My First Guitar Build

I’ve been playing guitars since I was 4 years old, that’s 51 years as of the date of this posting. I’ve had electric guitars and acoustic guitars. My favorite is the Fender sound. I attribute this to the single coil pickup design. I have owned one Fender product and that was a used Fender Precision Bass I bought to do bass work on an album I did called Legacy. I’ve never owned a real Fender guitar. When I was playing in bands, I used a Stratocaster copy that I purchased for $80. I made a lot of money on that guitar. I currently own a Silvertone Strat copy and I have a G&L ASAT Classic Telecaster-style guitar. The G&L is probably more authentic than the Fender Telecasters today.  Anyhow, I wanted to build my own Stratocaster guitar and make the body myself.

Preparing the Body

I started the project by purchasing a set of plans from the Musical Instrument Makers Forum (MIM) here . I had 5/4 cherry in my shop and my first thought was to use the cherry because of it’s beauty as naturally finished wood. I was going to use shellac because I’ve done a little Shaker end table using cherry and it was gorgeous. The 5/4 cherry was cut at a lumber mill and the 5/4 means it’s roughly 1-1/4″ thick. The stratocaster body in my new plans was 1-3/4″ thick. So I had 2 problems, none of my boards were 14″ wide (width of the body shape) and they weren’t thick enough. So I first cut 4 boards from my rough-cut cherry at about 20″. Now I needed to joint the edges to glue two boards together to get my body width. I used a No. 5 bench plane to start an edge and then I ripped the boards on my table saw until I had a good square edge. I glued these together with Titebond and clamped for 24 hours. I did this to create two wide 5/4 cherry boards. I didn’t touch the boards after I removed the clamps. I brought them inside while I thought about how to plane them. There’s two options at this point. The planing could be done by hand or using a power tool called a planer.

My ultimate goal was two slabs of cherry at 7/8″ thick and then I’d glue them together like plywood to make a Stratocaster body blank at 1-3/4″ thick. So if I hand planed the boards, I would have used a scrub plane first to hog material in a criss-cross fashion and then finished the planing with a bench plane. This would have worked but it’s not easy to achieve a perfect thickness across the entire board. A better solution would be a power planer. A stationary planer where the boards could be fed in to achieve my 7/8″ thickness overall. The quality outcome chances were more favorable with a power planer. Okay, so the decision was made and now will I find a 13-something wide planer?

I don’t have one but the first-level planers are for home woodworkers or small shops and they only support material up to about 12 or 12-1/2″. I needed something bigger. I called around my local cabinet shops and found one close by to plane my boards. The boards got planed, I met a new friend (that plays guitar and builds cabinets), and I went straight home and got the Titebond. I glued my boards, clamped them, and left things to dry for 24 hours.

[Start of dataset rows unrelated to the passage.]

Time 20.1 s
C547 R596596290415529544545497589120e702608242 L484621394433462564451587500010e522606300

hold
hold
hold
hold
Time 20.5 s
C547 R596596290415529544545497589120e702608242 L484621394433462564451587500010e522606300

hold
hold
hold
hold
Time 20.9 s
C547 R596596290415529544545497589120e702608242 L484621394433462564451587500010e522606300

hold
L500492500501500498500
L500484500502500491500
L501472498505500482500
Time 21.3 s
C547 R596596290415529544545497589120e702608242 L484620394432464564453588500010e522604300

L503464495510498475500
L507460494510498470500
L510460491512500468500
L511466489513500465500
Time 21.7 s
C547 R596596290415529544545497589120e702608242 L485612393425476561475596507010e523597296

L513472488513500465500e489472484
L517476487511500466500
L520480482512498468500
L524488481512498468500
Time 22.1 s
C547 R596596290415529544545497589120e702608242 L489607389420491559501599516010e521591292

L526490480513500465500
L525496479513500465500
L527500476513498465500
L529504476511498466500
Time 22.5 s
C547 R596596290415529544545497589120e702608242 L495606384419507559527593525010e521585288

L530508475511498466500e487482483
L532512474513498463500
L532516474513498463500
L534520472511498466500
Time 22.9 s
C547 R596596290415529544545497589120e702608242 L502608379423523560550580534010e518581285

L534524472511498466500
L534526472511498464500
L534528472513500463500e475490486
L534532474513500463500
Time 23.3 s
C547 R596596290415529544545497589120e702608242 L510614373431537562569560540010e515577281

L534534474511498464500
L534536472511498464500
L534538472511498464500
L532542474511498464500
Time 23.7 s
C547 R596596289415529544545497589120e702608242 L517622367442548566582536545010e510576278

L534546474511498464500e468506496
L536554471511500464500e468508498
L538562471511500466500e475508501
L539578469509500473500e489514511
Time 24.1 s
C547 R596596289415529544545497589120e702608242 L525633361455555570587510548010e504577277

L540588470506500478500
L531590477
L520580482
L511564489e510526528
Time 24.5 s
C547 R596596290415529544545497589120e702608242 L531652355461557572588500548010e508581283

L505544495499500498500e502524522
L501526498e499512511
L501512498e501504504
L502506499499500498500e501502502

Cutting and Routing the Body

Now that my body was complete, it was time to prepare for cutting and routing. I watched this Youtube video to learn how to use pre-made templates to cut the body shape and route all the cavities in the body for the neck, tremolo, and the electronics. Before I discuss the process, I want to describe the templates and how they serve you. I made the templates from 1/2″ MDF. I have found several sources that call for 1/2″ MDF. I also found several recommendations for 1/4″ MDF.  I actually bought 1/4″ from Home Depot and then took it back for 1/2″ after I thought about the routing and my new 1″ pattern router bit with a ball bearing that would ride the MDF. I’ll discuss the need for the extra area and 1/2″ of material and depth difference later. For now, I went with the 1/2″ MDF for my templates.

Two templates are needed because there’s routing on the front of the body and the back. The front template contains the neck cavity route and the other cavities on the front of the guitar body. Part of the body shape is outlined by the template, but this is not critical. This template is aligned on the body using the body plan centerline (drawn on the template). Notice that the template on the right in the picture is flat across the top. It’s because the template is only used for the neck cavity and the front cavity routing. This is done before the body shape is cut into the blank. I want to now talk about the details of the process using template no. 1 (neck and front routing).